COMMUNITY-BASED INTERACTIVE ENGAGEMENT IN AN ORGANIC CHEMISTRY COURSE
A community-based element was merged with an interactive engagement learning environment in the organic chemistry course. The learning community was established by requiring chemistry and biochemistry majors to enroll in the same section of general chemistry and subsequently organic chemistry (courses designated as majors only). This allowed freshmen entering the major in a given year to matriculate through the first four semesters in a structured learning community. For the organic chemistry course, the cohort was comprised of 25 to 30 students with less than 5 of these students being from majors outside of chemistry and biochemistry. This work highlights the learning behaviors and outcomes of the two cohorts in the first semester organic chemistry course.
The majors only organic chemistry course infuses inquiry-based and computational exercises into a flipped learning format. It was envisioned that such a learning environment would enhance students’ cognitive ability and confidence in utilizing chemical concepts. The course highlights an integrated peer learning structure with mediated learning strategies that extend beyond the classroom through question & answer blogs and online office hours. In this way, the course design takes advantage of the Community of Inquiry Framework. Guiding questions for the evaluation of this learning environment where:
1) How do students actively engage in learning during and beyond the lecture period,
2) How do students conceptualize chemical knowledge, and
3) What is the impact of the learning environment on students’ ability to master concepts.
With these questions in mind, data was collected for two student cohorts in consecutive years. Content for the course was delivered through professor’s notes and narrated PowerPoint presentations housed in the online learning management system. Students were expected to review these resources independently then complete a corresponding online quiz. Skill building occurred during face-to-face class sessions and were guided by worksheets, ChemDrills. Concept mastery was evaluated using pre- and post-assessments. The post-assessment was the final exam from the American Chemical Society. The results were compared to those of students in sections utilizing traditional methods for content delivery. Rubrics and grading checklists were used to better evaluate how students approached problem solving. In addition, students’ perceptions of their content mastery, learning behaviors, and motivation for science was assessed through surveys and observations.

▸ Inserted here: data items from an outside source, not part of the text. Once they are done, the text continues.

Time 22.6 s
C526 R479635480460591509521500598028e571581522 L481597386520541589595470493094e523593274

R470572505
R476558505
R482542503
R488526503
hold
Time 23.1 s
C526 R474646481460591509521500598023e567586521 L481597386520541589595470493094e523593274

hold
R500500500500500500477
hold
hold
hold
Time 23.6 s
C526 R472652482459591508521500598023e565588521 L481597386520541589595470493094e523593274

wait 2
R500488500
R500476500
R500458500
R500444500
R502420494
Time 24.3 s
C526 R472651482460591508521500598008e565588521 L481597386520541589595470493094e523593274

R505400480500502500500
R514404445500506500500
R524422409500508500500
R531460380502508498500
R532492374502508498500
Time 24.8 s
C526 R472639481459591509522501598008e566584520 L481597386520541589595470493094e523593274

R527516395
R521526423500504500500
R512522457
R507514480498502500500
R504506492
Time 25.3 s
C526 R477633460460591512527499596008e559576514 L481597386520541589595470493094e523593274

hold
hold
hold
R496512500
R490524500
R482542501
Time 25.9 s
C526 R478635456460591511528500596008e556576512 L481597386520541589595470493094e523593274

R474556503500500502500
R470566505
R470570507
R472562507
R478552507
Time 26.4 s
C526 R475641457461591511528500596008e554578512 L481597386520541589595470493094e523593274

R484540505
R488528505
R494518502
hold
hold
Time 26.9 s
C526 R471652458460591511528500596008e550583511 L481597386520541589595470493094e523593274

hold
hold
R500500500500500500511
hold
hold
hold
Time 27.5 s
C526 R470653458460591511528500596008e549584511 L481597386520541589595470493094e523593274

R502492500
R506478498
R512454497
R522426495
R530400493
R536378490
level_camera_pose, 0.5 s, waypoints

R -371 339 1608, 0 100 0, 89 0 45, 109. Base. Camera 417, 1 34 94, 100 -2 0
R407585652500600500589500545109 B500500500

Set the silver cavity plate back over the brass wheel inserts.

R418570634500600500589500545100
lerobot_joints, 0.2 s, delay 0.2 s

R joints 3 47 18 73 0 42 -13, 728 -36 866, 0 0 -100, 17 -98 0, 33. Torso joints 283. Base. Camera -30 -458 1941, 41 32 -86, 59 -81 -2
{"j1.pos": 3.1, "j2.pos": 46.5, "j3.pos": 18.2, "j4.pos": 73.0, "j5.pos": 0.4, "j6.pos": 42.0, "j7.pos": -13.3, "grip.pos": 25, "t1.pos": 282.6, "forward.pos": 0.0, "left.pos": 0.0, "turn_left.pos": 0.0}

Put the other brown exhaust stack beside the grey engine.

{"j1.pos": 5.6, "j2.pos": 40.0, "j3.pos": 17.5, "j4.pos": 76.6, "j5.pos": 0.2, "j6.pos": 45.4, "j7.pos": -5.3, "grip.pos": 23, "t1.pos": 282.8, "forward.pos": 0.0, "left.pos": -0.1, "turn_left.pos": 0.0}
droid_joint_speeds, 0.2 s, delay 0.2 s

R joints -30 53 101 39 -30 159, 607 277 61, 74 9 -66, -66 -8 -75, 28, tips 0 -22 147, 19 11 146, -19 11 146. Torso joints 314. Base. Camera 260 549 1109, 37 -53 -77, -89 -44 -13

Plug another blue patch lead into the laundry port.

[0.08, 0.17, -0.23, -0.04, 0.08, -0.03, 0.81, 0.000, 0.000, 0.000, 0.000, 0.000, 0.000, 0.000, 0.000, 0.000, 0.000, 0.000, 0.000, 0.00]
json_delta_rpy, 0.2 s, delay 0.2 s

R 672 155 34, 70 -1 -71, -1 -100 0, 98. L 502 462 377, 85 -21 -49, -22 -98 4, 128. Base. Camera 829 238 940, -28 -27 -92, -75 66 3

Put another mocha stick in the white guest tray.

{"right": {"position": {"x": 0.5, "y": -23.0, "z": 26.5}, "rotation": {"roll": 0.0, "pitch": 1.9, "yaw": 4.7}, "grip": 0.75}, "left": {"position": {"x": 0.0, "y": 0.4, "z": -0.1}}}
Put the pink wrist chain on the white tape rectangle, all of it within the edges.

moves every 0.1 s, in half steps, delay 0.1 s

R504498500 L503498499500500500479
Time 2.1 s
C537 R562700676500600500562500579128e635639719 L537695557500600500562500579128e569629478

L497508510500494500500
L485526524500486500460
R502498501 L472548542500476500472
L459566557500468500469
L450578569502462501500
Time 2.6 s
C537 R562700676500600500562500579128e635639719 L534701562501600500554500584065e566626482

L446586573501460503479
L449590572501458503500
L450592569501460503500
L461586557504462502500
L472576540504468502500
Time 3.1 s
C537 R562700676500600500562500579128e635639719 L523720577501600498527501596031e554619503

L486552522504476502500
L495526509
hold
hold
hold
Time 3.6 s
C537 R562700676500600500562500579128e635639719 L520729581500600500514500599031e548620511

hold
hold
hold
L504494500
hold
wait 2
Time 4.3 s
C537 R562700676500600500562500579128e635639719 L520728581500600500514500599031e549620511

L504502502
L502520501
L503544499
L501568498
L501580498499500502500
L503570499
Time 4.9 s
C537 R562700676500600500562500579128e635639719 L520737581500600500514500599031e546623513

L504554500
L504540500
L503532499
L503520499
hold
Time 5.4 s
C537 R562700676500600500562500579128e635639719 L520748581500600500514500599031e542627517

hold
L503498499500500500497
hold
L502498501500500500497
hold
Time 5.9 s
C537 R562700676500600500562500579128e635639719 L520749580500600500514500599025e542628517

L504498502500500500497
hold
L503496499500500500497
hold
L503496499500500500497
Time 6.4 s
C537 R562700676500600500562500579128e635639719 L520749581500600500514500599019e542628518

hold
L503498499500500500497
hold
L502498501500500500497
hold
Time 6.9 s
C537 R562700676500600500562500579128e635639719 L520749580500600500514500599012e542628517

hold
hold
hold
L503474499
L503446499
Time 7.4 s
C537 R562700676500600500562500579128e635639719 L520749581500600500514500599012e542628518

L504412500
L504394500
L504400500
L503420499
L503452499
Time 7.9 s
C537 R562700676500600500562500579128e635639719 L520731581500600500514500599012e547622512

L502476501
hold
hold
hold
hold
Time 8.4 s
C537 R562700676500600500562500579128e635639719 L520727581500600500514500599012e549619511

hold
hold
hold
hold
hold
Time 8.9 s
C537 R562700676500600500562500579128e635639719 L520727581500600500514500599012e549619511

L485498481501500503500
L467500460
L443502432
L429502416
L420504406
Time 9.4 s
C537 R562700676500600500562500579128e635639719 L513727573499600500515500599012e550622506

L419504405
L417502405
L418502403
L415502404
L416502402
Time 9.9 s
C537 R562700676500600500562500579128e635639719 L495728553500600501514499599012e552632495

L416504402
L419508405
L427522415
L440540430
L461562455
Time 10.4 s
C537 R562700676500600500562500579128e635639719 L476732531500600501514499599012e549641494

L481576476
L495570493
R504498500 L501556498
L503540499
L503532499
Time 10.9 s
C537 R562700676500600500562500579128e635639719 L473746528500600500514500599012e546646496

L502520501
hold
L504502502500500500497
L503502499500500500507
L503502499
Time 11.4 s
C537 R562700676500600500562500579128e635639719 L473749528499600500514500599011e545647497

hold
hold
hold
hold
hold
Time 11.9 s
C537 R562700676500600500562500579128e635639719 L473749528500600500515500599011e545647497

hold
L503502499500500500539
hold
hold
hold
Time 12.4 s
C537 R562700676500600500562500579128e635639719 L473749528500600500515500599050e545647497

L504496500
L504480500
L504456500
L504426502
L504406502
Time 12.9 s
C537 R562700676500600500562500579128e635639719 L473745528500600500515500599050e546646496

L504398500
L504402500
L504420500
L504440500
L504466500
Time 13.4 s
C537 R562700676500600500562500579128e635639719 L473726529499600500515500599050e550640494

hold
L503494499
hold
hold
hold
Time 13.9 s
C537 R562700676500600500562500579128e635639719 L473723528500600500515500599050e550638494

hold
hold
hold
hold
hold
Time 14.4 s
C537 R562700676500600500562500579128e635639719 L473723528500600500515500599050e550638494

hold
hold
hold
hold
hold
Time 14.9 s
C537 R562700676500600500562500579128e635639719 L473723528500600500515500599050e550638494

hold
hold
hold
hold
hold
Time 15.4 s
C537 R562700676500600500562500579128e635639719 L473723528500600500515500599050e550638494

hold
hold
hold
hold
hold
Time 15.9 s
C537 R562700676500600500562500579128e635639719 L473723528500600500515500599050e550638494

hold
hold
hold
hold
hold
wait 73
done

The performance of students in the community-based interactive learning environment on the standardized post-assessment was comparable to that of students in the traditional course. The results indicate there was not a negative impact to the students’ ability to master organic chemistry concepts. In terms of engagement with various learning resources it was found that students relied heavily on the ChemDrills and the professor’s notes throughout the semester. The pre and post results of the Science Motivation Questionnaire II suggest that students sustained similar levels of motivation throughout the course (Glynn, 2011). Further, students demonstrated increased self- and peer-advocacy. The data was further analyzed to identify those activities which students found most beneficial as a correlation to grade outcome.